Так рассуждала София и потому во время врачебного обхода продолжала упорно молчать, разглядывая сидящего перед ней врача как диковинное, но неприятное насекомое.
Как-то утром София привычно зашла в умывалку, где сутулая, агрессивная девица лет двадцати оккупировала одну из раковин и никого к ней не подпускала, грозно рыча. Пациентки, которые не смогли пробиться к другим умывальникам, испуганно топтались вокруг нее: одна тоненько подвывала, другая что-то бормотала себе под нос, пытаясь плечом оттеснить обидчицу. Та же в ответ иногда оборачивалась и клацала зубами.
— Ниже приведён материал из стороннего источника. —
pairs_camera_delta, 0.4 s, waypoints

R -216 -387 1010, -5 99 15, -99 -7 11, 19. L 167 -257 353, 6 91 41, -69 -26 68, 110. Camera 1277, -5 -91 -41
София однажды уже сталкивалась с этой девицей. Та в тот день и на нее пробовала рычать и щелкать зубами. София для начала отступила, а затем, выбрав удачный момент, когда рядом не было ни больничного персонала, ни более или менее способных связно говорить пациентов, и, подпустив агрессивную поближе, пригнулась и вырубила ее ударом головы в подбородок. Та, визжа и заливаясь кровью, рухнула на пол. София же, под одобрительное мычание запуганных девицей больных, спокойно переступила через нее и вышла в коридор. Вычислить, кто ударил агрессоршу, медсестрам так и не удалось, но та теперь боялась Софии как огня и не пыталась на нее нападать.
Вот и теперь, едва завидев ее, девица, глухо рыча, отошла в угол и уступила ей место у раковины. София наскоро умылась, вышла обратно в коридор и вдруг увидела, что к ней приближается маленькая востроносая медсестра, которую пациентки почему-то именовали Кнопочка.
– Савинова, – окликнула ее Кнопочка, как и весь прочий местный персонал, повысив голос до таких децибелов, словно разговаривала с глухой.